Three sizes, native vision, and an Apple Silicon glow-up
Google has been losing the open-weights vibe war for a year. Gemma 3 is the comeback. Three sizes, native multimodal, and the 27B variant runs at usable speeds on an M4 Mac. Yes really.
The Setup
Gemma 3 ships in 2B (phone), 9B (laptop), and 27B (workstation). All three speak image-in, text-out. The 9B is the sweet spot — fast on a 32GB Mac, great at screenshot triage and document QA.
ollama pull gemma3:9b
ollama run gemma3:9b "what is in this image" --image ./photo.jpg
# or grab the full weights for fine-tuning
huggingface-cli download google/gemma-3-9b-itThe Money Pattern
Image understanding through the transformers pipeline. I'm using this locally for a tagging step on Aidxn portfolio assets — runs on the Mac, no API key, no rate limit.
from transformers import pipeline
from PIL import Image
pipe = pipeline(
"image-text-to-text",
model="google/gemma-3-9b-it",
device_map="auto",
torch_dtype="auto",
)
img = Image.open("./design-mockup.png")
result = pipe(
images=img,
text="List every UI component visible in this screenshot as JSON.",
max_new_tokens=512,
)
print(result[0]["generated_text"])The Catch
The Gemma license is not Apache.
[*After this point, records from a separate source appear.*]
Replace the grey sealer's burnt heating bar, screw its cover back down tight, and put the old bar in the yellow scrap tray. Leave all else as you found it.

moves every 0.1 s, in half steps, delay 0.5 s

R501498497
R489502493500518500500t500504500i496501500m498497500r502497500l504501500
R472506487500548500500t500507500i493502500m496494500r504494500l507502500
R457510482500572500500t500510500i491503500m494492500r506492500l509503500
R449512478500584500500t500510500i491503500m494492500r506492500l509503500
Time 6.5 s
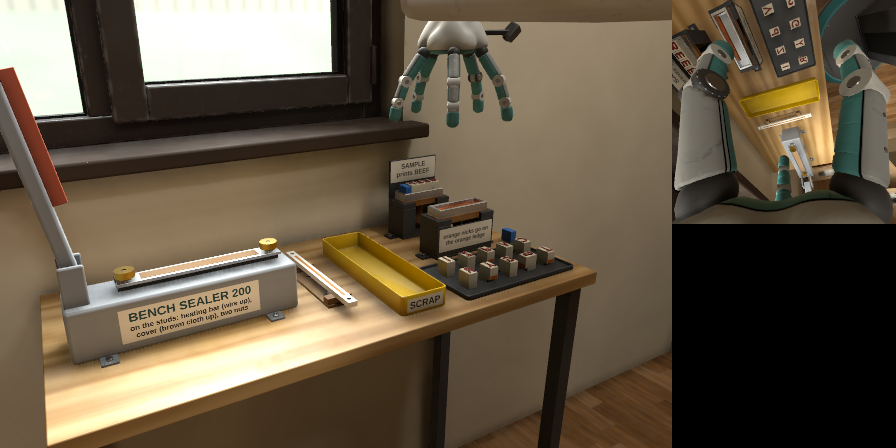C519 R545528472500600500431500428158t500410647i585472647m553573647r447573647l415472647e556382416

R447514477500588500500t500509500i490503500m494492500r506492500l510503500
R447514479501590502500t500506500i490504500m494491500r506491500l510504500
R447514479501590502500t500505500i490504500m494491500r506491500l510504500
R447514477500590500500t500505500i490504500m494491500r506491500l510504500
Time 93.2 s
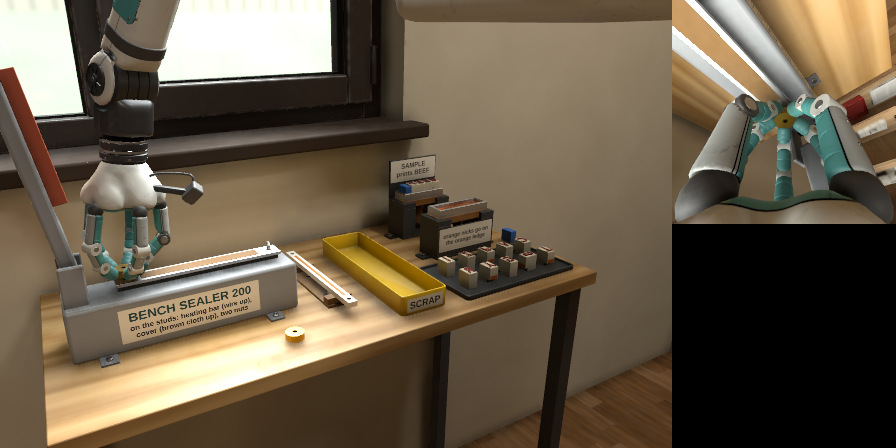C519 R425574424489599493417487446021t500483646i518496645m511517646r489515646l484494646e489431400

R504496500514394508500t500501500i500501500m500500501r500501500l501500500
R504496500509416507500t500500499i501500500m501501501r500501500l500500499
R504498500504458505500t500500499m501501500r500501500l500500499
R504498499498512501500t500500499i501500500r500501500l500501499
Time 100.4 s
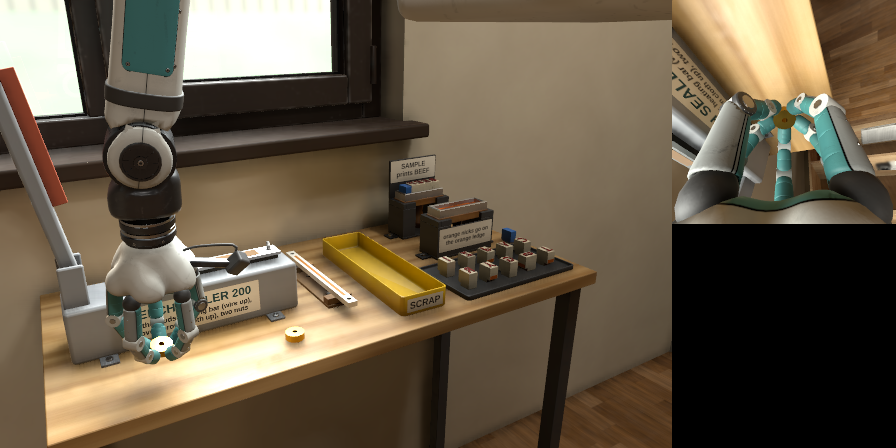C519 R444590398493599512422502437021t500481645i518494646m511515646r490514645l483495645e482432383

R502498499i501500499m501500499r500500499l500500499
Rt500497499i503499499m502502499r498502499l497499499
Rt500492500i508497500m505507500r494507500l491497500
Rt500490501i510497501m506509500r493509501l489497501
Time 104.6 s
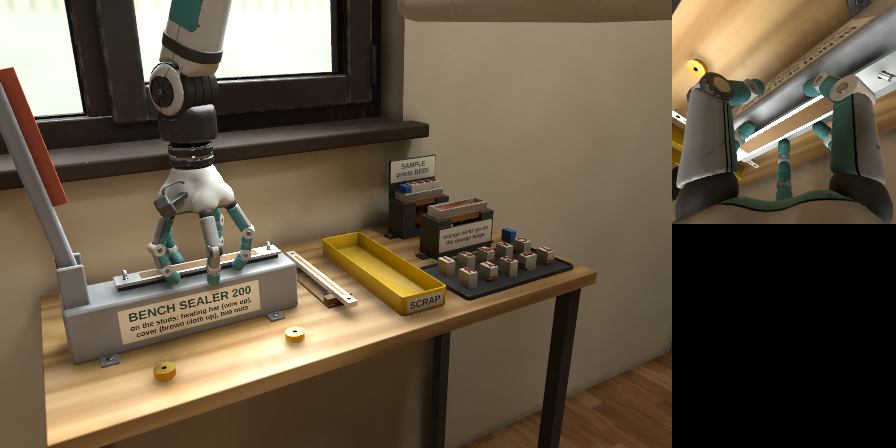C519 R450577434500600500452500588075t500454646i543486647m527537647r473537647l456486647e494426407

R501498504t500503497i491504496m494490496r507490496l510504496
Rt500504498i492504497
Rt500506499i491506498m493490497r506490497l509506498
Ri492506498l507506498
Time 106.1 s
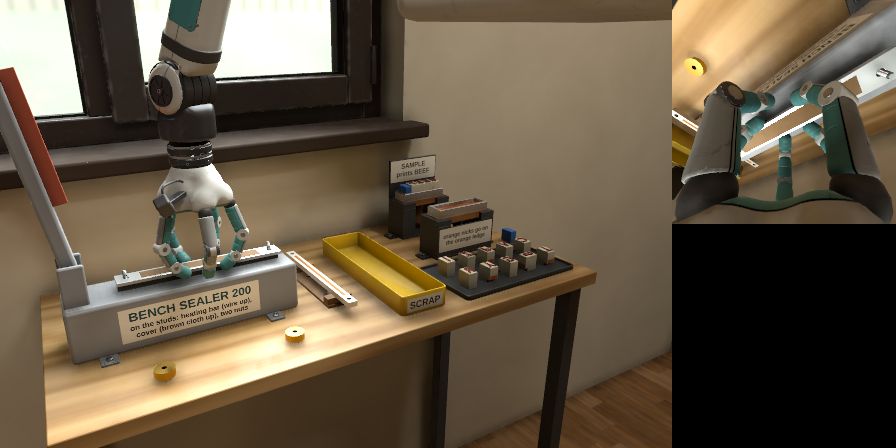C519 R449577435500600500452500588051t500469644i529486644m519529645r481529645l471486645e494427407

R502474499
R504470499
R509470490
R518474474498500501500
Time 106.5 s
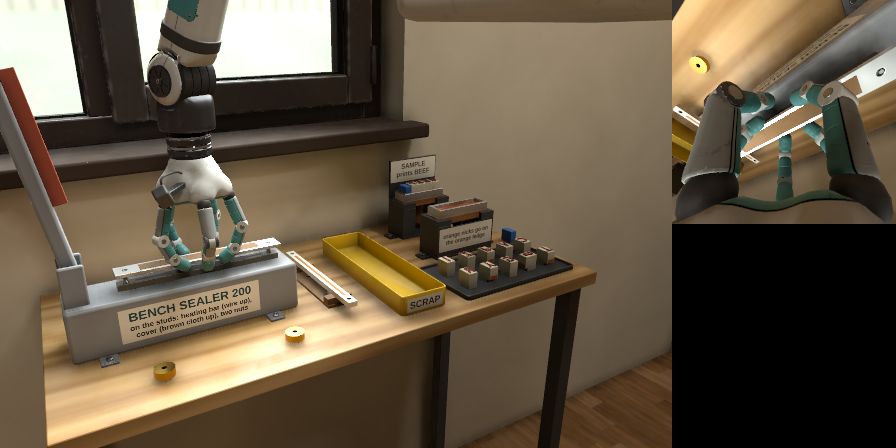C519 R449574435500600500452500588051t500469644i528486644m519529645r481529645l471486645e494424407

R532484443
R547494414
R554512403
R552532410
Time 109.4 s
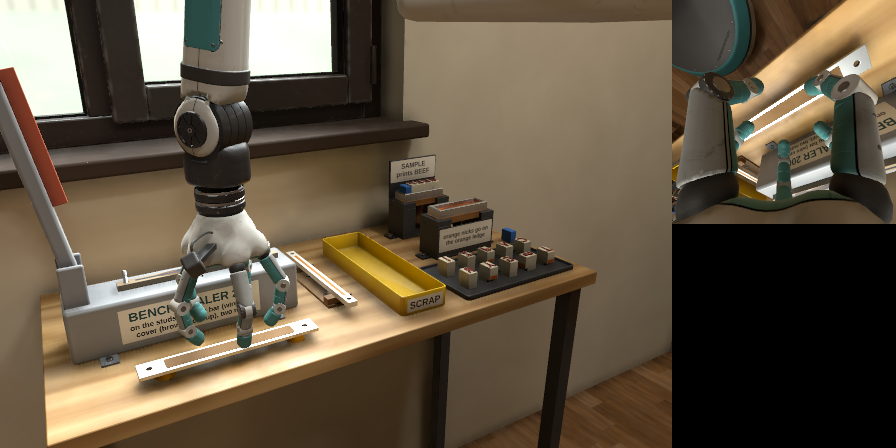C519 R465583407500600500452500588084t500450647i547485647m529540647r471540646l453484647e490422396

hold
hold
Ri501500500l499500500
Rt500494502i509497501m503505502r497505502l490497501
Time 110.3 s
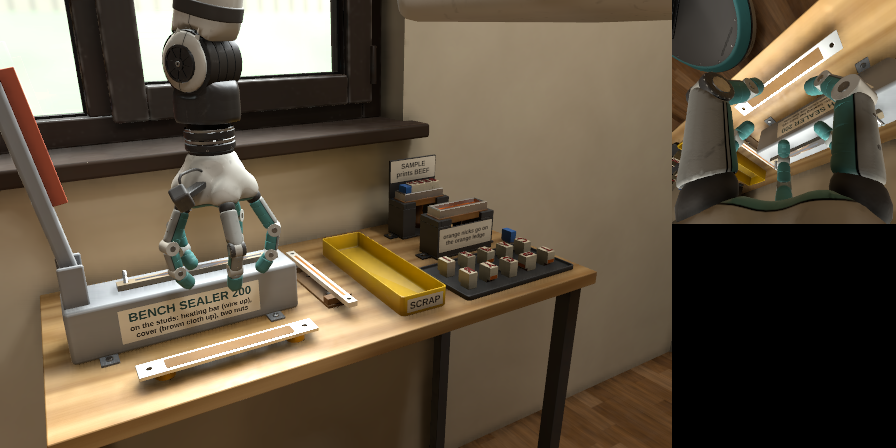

It's mostly permissive, but there's a Prohibited Use Policy you have to read, and Google reserves the right to update it. For most commercial use it's fine — but read it before you ship a product on top. This is not the license you skim.
The Verdict
For local multimodal on Apple Silicon, Gemma 3 9B is the new pick. Beats Llava, beats MiniCPM, runs faster than both. If you need fully-permissive licensing, look at Llama 4 8B Vision instead. If you just want the best thing your laptop can run tonight, this is it.